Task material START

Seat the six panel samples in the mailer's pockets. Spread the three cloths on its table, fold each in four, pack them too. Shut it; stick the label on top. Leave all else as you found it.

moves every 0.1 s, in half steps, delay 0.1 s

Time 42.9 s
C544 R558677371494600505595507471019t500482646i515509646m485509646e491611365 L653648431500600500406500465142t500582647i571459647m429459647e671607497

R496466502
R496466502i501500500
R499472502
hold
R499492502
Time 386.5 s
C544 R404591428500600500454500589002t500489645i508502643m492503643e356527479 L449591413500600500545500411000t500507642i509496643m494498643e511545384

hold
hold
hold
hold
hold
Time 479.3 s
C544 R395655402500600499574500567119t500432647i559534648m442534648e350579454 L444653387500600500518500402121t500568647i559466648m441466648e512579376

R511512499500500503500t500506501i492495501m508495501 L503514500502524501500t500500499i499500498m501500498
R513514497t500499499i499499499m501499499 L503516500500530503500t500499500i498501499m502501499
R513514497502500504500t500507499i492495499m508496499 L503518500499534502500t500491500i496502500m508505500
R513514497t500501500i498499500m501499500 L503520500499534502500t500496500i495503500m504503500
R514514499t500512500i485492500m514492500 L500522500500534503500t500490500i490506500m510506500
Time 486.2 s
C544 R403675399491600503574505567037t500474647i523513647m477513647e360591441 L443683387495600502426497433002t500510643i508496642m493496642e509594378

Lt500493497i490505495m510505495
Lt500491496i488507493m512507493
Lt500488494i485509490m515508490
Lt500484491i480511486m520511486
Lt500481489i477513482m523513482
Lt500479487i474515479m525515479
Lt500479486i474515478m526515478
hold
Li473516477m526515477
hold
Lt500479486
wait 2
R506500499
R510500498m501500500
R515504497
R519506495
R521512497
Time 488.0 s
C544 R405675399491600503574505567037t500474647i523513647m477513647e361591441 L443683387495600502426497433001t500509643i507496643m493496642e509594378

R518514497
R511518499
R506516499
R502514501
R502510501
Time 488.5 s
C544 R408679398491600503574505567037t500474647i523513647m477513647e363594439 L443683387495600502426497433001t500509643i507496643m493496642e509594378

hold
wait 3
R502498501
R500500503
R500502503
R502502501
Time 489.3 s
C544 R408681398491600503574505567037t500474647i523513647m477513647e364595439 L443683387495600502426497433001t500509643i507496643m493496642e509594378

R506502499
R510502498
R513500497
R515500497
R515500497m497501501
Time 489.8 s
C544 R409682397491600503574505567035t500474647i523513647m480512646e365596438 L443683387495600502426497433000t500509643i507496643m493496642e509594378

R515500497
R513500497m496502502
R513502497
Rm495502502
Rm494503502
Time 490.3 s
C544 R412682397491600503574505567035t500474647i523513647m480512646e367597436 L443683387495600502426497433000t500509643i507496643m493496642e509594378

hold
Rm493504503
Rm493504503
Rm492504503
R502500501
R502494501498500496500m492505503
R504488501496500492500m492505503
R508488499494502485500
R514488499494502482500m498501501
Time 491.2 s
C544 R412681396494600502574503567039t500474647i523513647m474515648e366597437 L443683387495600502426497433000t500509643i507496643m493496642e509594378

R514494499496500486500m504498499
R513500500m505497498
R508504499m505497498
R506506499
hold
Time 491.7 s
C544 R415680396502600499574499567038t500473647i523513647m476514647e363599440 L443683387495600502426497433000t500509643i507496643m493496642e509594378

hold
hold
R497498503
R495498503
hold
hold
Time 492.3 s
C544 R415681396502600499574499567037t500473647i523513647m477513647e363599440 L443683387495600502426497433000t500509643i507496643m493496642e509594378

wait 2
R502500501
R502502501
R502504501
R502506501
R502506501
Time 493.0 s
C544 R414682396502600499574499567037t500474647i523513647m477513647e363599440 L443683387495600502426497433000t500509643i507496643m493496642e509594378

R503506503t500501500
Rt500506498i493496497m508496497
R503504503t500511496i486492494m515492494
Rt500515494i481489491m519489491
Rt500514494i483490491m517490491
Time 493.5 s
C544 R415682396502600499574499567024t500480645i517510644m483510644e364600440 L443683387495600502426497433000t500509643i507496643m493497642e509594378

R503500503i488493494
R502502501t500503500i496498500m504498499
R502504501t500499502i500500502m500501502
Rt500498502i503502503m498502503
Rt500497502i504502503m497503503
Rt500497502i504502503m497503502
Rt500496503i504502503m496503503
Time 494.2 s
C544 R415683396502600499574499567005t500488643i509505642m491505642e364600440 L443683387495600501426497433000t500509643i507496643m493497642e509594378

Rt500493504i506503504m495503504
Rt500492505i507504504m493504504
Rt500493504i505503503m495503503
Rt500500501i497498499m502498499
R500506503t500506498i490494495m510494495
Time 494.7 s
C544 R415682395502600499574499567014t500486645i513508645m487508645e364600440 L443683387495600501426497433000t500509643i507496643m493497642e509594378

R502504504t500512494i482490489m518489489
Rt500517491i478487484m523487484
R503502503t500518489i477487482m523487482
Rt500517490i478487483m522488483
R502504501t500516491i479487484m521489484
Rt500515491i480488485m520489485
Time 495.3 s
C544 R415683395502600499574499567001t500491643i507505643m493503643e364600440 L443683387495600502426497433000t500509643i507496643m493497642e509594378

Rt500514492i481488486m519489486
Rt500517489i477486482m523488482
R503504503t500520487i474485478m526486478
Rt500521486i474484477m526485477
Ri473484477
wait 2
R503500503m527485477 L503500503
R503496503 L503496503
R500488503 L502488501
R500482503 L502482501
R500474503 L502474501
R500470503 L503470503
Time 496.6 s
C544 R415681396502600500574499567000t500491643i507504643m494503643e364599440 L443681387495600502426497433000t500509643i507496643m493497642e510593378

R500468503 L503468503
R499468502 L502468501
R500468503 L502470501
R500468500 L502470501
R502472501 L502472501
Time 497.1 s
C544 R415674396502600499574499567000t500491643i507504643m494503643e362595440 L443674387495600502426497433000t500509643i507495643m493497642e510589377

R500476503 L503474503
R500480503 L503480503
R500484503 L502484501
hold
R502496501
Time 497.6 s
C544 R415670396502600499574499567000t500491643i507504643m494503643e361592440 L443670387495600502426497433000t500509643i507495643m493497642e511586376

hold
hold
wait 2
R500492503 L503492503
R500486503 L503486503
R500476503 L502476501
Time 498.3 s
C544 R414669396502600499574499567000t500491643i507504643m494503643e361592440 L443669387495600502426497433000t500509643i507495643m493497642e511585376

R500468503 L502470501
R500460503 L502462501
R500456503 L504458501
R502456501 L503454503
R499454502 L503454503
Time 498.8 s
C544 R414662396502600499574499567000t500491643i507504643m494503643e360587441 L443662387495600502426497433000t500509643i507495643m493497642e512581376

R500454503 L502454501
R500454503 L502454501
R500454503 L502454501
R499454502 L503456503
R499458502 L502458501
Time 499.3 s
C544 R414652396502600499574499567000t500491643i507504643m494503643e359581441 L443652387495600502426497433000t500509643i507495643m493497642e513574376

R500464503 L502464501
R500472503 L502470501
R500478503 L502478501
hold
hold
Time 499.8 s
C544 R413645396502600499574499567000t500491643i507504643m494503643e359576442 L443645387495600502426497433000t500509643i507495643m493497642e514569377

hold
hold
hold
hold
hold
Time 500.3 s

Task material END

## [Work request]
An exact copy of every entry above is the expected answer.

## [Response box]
Seat the six panel samples in the mailer's pockets. Spread the three cloths on its table, fold each in four, pack them too. Shut it; stick the label on top. Leave all else as you found it.

moves every 0.1 s, in half steps, delay 0.1 s

Time 42.9 s
C544 R558677371494600505595507471019t500482646i515509646m485509646e491611365 L653648431500600500406500465142t500582647i571459647m429459647e671607497

R496466502
R496466502i501500500
R499472502
hold
R499492502
Time 386.5 s
C544 R404591428500600500454500589002t500489645i508502643m492503643e356527479 L449591413500600500545500411000t500507642i509496643m494498643e511545384

hold
hold
hold
hold
hold
Time 479.3 s
C544 R395655402500600499574500567119t500432647i559534648m442534648e350579454 L444653387500600500518500402121t500568647i559466648m441466648e512579376

R511512499500500503500t500506501i492495501m508495501 L503514500502524501500t500500499i499500498m501500498
R513514497t500499499i499499499m501499499 L503516500500530503500t500499500i498501499m502501499
R513514497502500504500t500507499i492495499m508496499 L503518500499534502500t500491500i496502500m508505500
R513514497t500501500i498499500m501499500 L503520500499534502500t500496500i495503500m504503500
R514514499t500512500i485492500m514492500 L500522500500534503500t500490500i490506500m510506500
Time 486.2 s
C544 R403675399491600503574505567037t500474647i523513647m477513647e360591441 L443683387495600502426497433002t500510643i508496642m493496642e509594378

Lt500493497i490505495m510505495
Lt500491496i488507493m512507493
Lt500488494i485509490m515508490
Lt500484491i480511486m520511486
Lt500481489i477513482m523513482
Lt500479487i474515479m525515479
Lt500479486i474515478m526515478
hold
Li473516477m526515477
hold
Lt500479486
wait 2
R506500499
R510500498m501500500
R515504497
R519506495
R521512497
Time 488.0 s
C544 R405675399491600503574505567037t500474647i523513647m477513647e361591441 L443683387495600502426497433001t500509643i507496643m493496642e509594378

R518514497
R511518499
R506516499
R502514501
R502510501
Time 488.5 s
C544 R408679398491600503574505567037t500474647i523513647m477513647e363594439 L443683387495600502426497433001t500509643i507496643m493496642e509594378

hold
wait 3
R502498501
R500500503
R500502503
R502502501
Time 489.3 s
C544 R408681398491600503574505567037t500474647i523513647m477513647e364595439 L443683387495600502426497433001t500509643i507496643m493496642e509594378

R506502499
R510502498
R513500497
R515500497
R515500497m497501501
Time 489.8 s
C544 R409682397491600503574505567035t500474647i523513647m480512646e365596438 L443683387495600502426497433000t500509643i507496643m493496642e509594378

R515500497
R513500497m496502502
R513502497
Rm495502502
Rm494503502
Time 490.3 s
C544 R412682397491600503574505567035t500474647i523513647m480512646e367597436 L443683387495600502426497433000t500509643i507496643m493496642e509594378

hold
Rm493504503
Rm493504503
Rm492504503
R502500501
R502494501498500496500m492505503
R504488501496500492500m492505503
R508488499494502485500
R514488499494502482500m498501501
Time 491.2 s
C544 R412681396494600502574503567039t500474647i523513647m474515648e366597437 L443683387495600502426497433000t500509643i507496643m493496642e509594378

R514494499496500486500m504498499
R513500500m505497498
R508504499m505497498
R506506499
hold
Time 491.7 s
C544 R415680396502600499574499567038t500473647i523513647m476514647e363599440 L443683387495600502426497433000t500509643i507496643m493496642e509594378

hold
hold
R497498503
R495498503
hold
hold
Time 492.3 s
C544 R415681396502600499574499567037t500473647i523513647m477513647e363599440 L443683387495600502426497433000t500509643i507496643m493496642e509594378

wait 2
R502500501
R502502501
R502504501
R502506501
R502506501
Time 493.0 s
C544 R414682396502600499574499567037t500474647i523513647m477513647e363599440 L443683387495600502426497433000t500509643i507496643m493496642e509594378

R503506503t500501500
Rt500506498i493496497m508496497
R503504503t500511496i486492494m515492494
Rt500515494i481489491m519489491
Rt500514494i483490491m517490491
Time 493.5 s
C544 R415682396502600499574499567024t500480645i517510644m483510644e364600440 L443683387495600502426497433000t500509643i507496643m493497642e509594378

R503500503i488493494
R502502501t500503500i496498500m504498499
R502504501t500499502i500500502m500501502
Rt500498502i503502503m498502503
Rt500497502i504502503m497503503
Rt500497502i504502503m497503502
Rt500496503i504502503m496503503
Time 494.2 s
C544 R415683396502600499574499567005t500488643i509505642m491505642e364600440 L443683387495600501426497433000t500509643i507496643m493497642e509594378

Rt500493504i506503504m495503504
Rt500492505i507504504m493504504
Rt500493504i505503503m495503503
Rt500500501i497498499m502498499
R500506503t500506498i490494495m510494495
Time 494.7 s
C544 R415682395502600499574499567014t500486645i513508645m487508645e364600440 L443683387495600501426497433000t500509643i507496643m493497642e509594378

R502504504t500512494i482490489m518489489
Rt500517491i478487484m523487484
R503502503t500518489i477487482m523487482
Rt500517490i478487483m522488483
R502504501t500516491i479487484m521489484
Rt500515491i480488485m520489485
Time 495.3 s
C544 R415683395502600499574499567001t500491643i507505643m493503643e364600440 L443683387495600502426497433000t500509643i507496643m493497642e509594378

Rt500514492i481488486m519489486
Rt500517489i477486482m523488482
R503504503t500520487i474485478m526486478
Rt500521486i474484477m526485477
Ri473484477
wait 2
R503500503m527485477 L503500503
R503496503 L503496503
R500488503 L502488501
R500482503 L502482501
R500474503 L502474501
R500470503 L503470503
Time 496.6 s
C544 R415681396502600500574499567000t500491643i507504643m494503643e364599440 L443681387495600502426497433000t500509643i507496643m493497642e510593378

R500468503 L503468503
R499468502 L502468501
R500468503 L502470501
R500468500 L502470501
R502472501 L502472501
Time 497.1 s
C544 R415674396502600499574499567000t500491643i507504643m494503643e362595440 L443674387495600502426497433000t500509643i507495643m493497642e510589377

R500476503 L503474503
R500480503 L503480503
R500484503 L502484501
hold
R502496501
Time 497.6 s
C544 R415670396502600499574499567000t500491643i507504643m494503643e361592440 L443670387495600502426497433000t500509643i507495643m493497642e511586376

hold
hold
wait 2
R500492503 L503492503
R500486503 L503486503
R500476503 L502476501
Time 498.3 s
C544 R414669396502600499574499567000t500491643i507504643m494503643e361592440 L443669387495600502426497433000t500509643i507495643m493497642e511585376

R500468503 L502470501
R500460503 L502462501
R500456503 L504458501
R502456501 L503454503
R499454502 L503454503
Time 498.8 s
C544 R414662396502600499574499567000t500491643i507504643m494503643e360587441 L443662387495600502426497433000t500509643i507495643m493497642e512581376

R500454503 L502454501
R500454503 L502454501
R500454503 L502454501
R499454502 L503456503
R499458502 L502458501
Time 499.3 s
C544 R414652396502600499574499567000t500491643i507504643m494503643e359581441 L443652387495600502426497433000t500509643i507495643m493497642e513574376

R500464503 L502464501
R500472503 L502470501
R500478503 L502478501
hold
hold
Time 499.8 s
C544 R413645396502600499574499567000t500491643i507504643m494503643e359576442 L443645387495600502426497433000t500509643i507495643m493497642e514569377

hold
hold
hold
hold
hold
Time 500.3 s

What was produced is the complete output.